Find the value of a if the distance between the points A(-3,-14) and B(a,-5) is 9 units.

Answer

Given :-

The distance between the points A(-3,-14) and B(a,-5) is 9 units.

To Find :-

The value of a

Concept Used :-

Concept Used :- Distance Formula :-

Let us consider a line segment joining the points A and B, then distance between A and B is given by

$\bf\implies \:AB = \sqrt{ {(x_2-x_1)}^{2} + {(y_2-y_1)}^{2} }$

where,

$\tt \: coordinates \: of \: A \: and \: B \: are \: (x_1,y_1) and (x_2,y_2).$

$\large\underline{\bold{Solution :- }}$

Given that

Two points A (- 3, - 14) and B (a, - 5)

and

Distance between A and B is 9 units

We know,

Distance between two points A and B is calculated by using the formula given below,

$\rm\implies \:AB = \sqrt{ {(x_2-x_1)}^{2} + {(y_2-y_1)}^{2} }$

Here,

x₁ = - 3

x₂ = a

y₁ = - 5

y₂ = - 14

Since,

distance between these points is 9 units.
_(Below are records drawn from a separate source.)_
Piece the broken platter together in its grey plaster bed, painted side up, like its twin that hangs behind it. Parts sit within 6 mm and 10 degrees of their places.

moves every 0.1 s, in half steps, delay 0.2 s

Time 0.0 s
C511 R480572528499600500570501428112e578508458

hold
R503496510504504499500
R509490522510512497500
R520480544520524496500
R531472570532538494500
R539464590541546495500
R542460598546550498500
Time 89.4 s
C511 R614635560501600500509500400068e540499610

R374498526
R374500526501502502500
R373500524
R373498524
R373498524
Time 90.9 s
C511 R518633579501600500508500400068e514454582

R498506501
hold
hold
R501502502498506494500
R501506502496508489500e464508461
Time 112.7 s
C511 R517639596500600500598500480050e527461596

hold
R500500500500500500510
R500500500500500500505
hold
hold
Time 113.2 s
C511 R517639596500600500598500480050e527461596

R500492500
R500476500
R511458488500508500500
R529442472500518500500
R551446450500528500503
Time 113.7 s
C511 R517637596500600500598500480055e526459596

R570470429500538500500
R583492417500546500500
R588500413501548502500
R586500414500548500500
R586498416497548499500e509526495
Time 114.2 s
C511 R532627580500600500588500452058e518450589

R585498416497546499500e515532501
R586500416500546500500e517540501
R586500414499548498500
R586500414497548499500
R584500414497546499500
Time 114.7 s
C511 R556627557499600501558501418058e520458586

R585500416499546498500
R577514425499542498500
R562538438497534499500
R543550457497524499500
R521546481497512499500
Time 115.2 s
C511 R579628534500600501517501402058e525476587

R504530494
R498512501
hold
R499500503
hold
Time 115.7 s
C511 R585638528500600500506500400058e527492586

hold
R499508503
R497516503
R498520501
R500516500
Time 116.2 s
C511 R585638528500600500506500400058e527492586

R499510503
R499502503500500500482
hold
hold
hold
$\rm :\implies\:9 = \sqrt{ {(a + 3)}^{2} + {( - 5 + 14)}^{2} }$

On squaring both sides, we get

$\rm :\longmapsto\:81 = {(a + 3)}^{2} + {9}^{2}$

$\rm :\longmapsto\: \cancel{81} = {(a + 3)}^{2} + \cancel{81}$

$\rm :\longmapsto\: {(a + 3)}^{2} = 0$

$\rm :\longmapsto\:a + 3 = 0$

$\rm :\implies\: \boxed{ \bf \: a \: = - \: 3}$

Additional Information :-

$\underline{\:\textsf{Section Formula\; :}}$

Section Formula is used to find the co ordinates of the point (x, y) which divides the line segment joining the points (A) and (B) internally in the ratio m : n

${\underline{\boxed{ \bf{\quad \Big(x, y \Big) = \Bigg(\dfrac{mx_2 + nx_1}{m + n} , \: \dfrac{my_2 + ny_1}{m + n}\Bigg) \quad}}}}$